In this day and age, people are working from home more and more often.  Some people work overtime on weeknights and weekends and some people work from home full-time and don’t go into an office at all.  There are definite pros for working at home such as taking breaks more often and eliminating a long commute, but there are cons too.  The most noticeable con is a working environment that is not ergonomically correct. Very rarely does ergonomics come to mind when putting a home workstation together – there is likely more concern about where space can be found!  For many people, there is no home workstation at all, but rather the kitchen table or the couch with their laptop.

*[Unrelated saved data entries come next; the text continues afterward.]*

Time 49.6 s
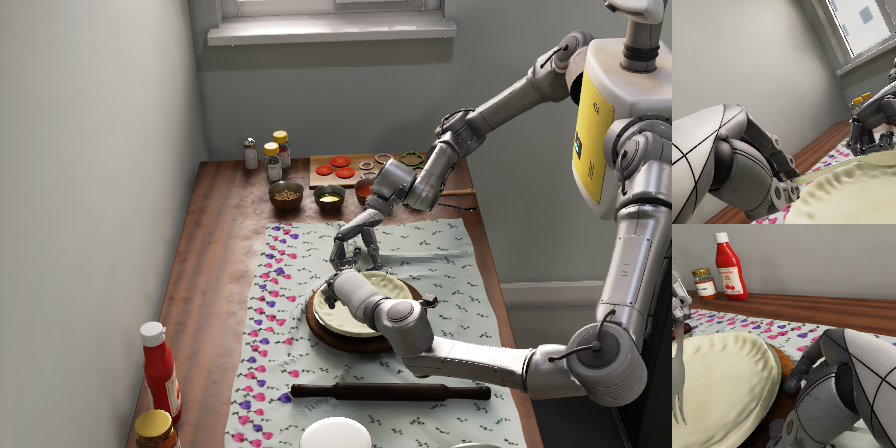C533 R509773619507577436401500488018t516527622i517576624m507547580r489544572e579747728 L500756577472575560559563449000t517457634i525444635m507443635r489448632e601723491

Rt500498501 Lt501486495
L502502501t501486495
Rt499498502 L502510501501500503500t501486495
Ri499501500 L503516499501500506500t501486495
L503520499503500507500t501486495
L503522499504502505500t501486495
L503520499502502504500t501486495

So how can you put your home office together without breaking the bank?  Here are a few tips:

1.  Office chair – For full-time at-home workers, I don’t think there’s any way around not getting a good office chair.  There are too many hours in the day to be sitting on a hard, non-adjustable kitchen chair.  These are the minimum chair features you will need:

  • Height adjustability – For the most comfort, your feet should rest on the floor with your knees and hips at 90 degree angles.
  • Proper seat pan depth – For those with shorter legs, you will need a small seat pan.  You don’t want the backs of your knees coming in contact with the front of the seat or you will be uncomfortable and will end up sitting at the front of your chair.  For those with longer legs, you will need a larger seat so that your legs are supported fully.  For everyone, make sure there is 1-2 inches between the front of the chair and the back of your knees.
  • Height adjustable armrests that lower below the worksurface – Most chairs don’t have armrests that lower enough to fit under your desk or keyboard tray.  Sometimes it’s better not to have armrests at all.
  • Comfort – This is not a feature as much as how the chair feels to you.  Ideally you would be able to try the chair out at home for a few days before buying.
  • Extras – For greater comfort, try to get a chair with lumbar support and a height and angle adjustable backrest.

2.  Height adjustable worksurface – To reduce strain on your neck, shoulders, and back while using your keyboard; your elbows should be at your sides at a 90 degree angle with your forearms parallel to the floor.  Standard desks will be too high for most of the population, except maybe for those who are 6’6” or taller.  A great inexpensive solution is the Galant desk from Ikea – you can raise or lower the legs to the proper height for you.  However if you are shorter or taller than most people and if more than one person is using the workstation, a better choice would be a standard desk with a height and tilt adjustable keyboard tray

3.  Computer – Use a separate monitor and keyboard rather than a laptop.  When using a laptop, you can’t separate the monitor and keyboard which leaves you with your head and neck bent down and your arms and shoulders raised up.  If you must use a laptop:  recline on your bed or on the couch with your back, neck and head supported with pillows; your legs straight and supported; and your laptop on your thighs.

4.  Monitor – Place it directly in front of you an arm’s length away and make sure the top of the monitor is level with your eyes.  If it’s not, use books to prop it up.

5.  Telephone – Use speakerphone if you can, or invest in a headset.  You should always avoid cradling your phone between your ear and your shoulder.